基于隐表示引导与稀疏自编码器的Whisper模型幻觉检测与缓解

摘要

Whisper作为广泛使用的自动语音识别模型，已知存在生成幻觉的问题——对非语音音频生成与输入完全无关的连贯转录文本。我们探究能否通过Whisper的内部表征检测并缓解这种幻觉现象。通过提取音频编码器激活值，我们评估了两种表征空间：原始Whisper激活值和稀疏自编码器（SAE）潜在特征。研究表明，这两个空间均编码了线性可分的幻觉相关信息，其判别能力集中在稀疏特征子集中，并随编码器层数加深而增强。我们提出两种引导策略：激活空间引导与SAE潜在空间引导。基于SAE的引导策略在完整非语音测试集上，将Whisper small的幻觉率从72.63%降至14.11%，Whisper large-v3的幻觉率从86.88%降至27.33%，同时语音数据上的词错误率仅小幅退化，性能接近基于微调的方法。

English

Whisper, a widely adopted ASR model, is known to suffer from hallucinations - coherent transcriptions generated for non-speech audio entirely disconnected from the input. We investigate whether hallucinations can be detected and mitigated through Whisper's internal representations. We extract audio encoder activations and evaluate two representation spaces: raw Whisper activations and Sparse AutoEncoder (SAE) latents. We show that both spaces encode linearly separable hallucination-related information, with discriminative power concentrated in a sparse feature subset and increasing toward deeper encoder layers. We propose two steering strategies: activation-space steering and SAE latent-space steering.

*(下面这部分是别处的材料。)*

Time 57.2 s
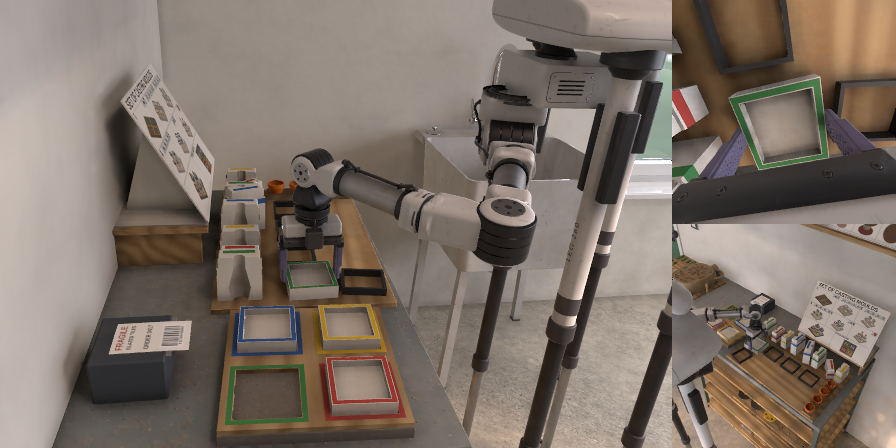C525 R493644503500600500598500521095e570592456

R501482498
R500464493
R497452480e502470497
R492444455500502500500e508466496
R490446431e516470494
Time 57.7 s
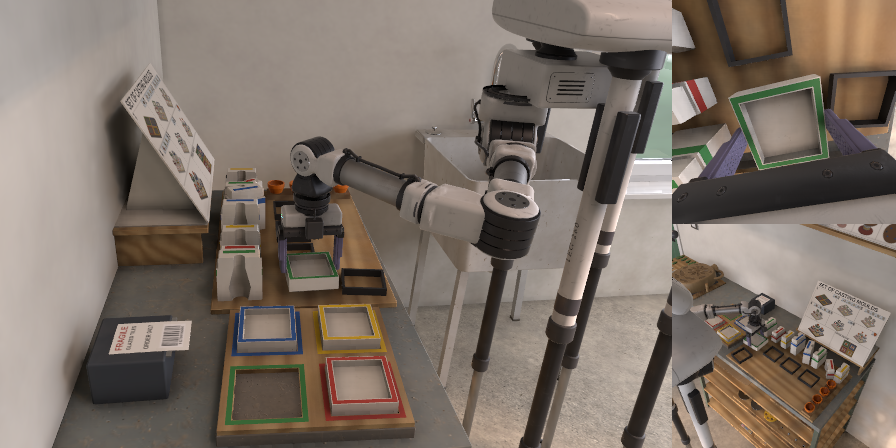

SAE-based steering reduces hallucination rate from 72.63% to 14.11% for Whisper small and from 86.88% to 27.33% for Whisper large-v3 on the full non-speech test set, with small WER degradation on speech data, approaching the performance of fine-tuning-based methods.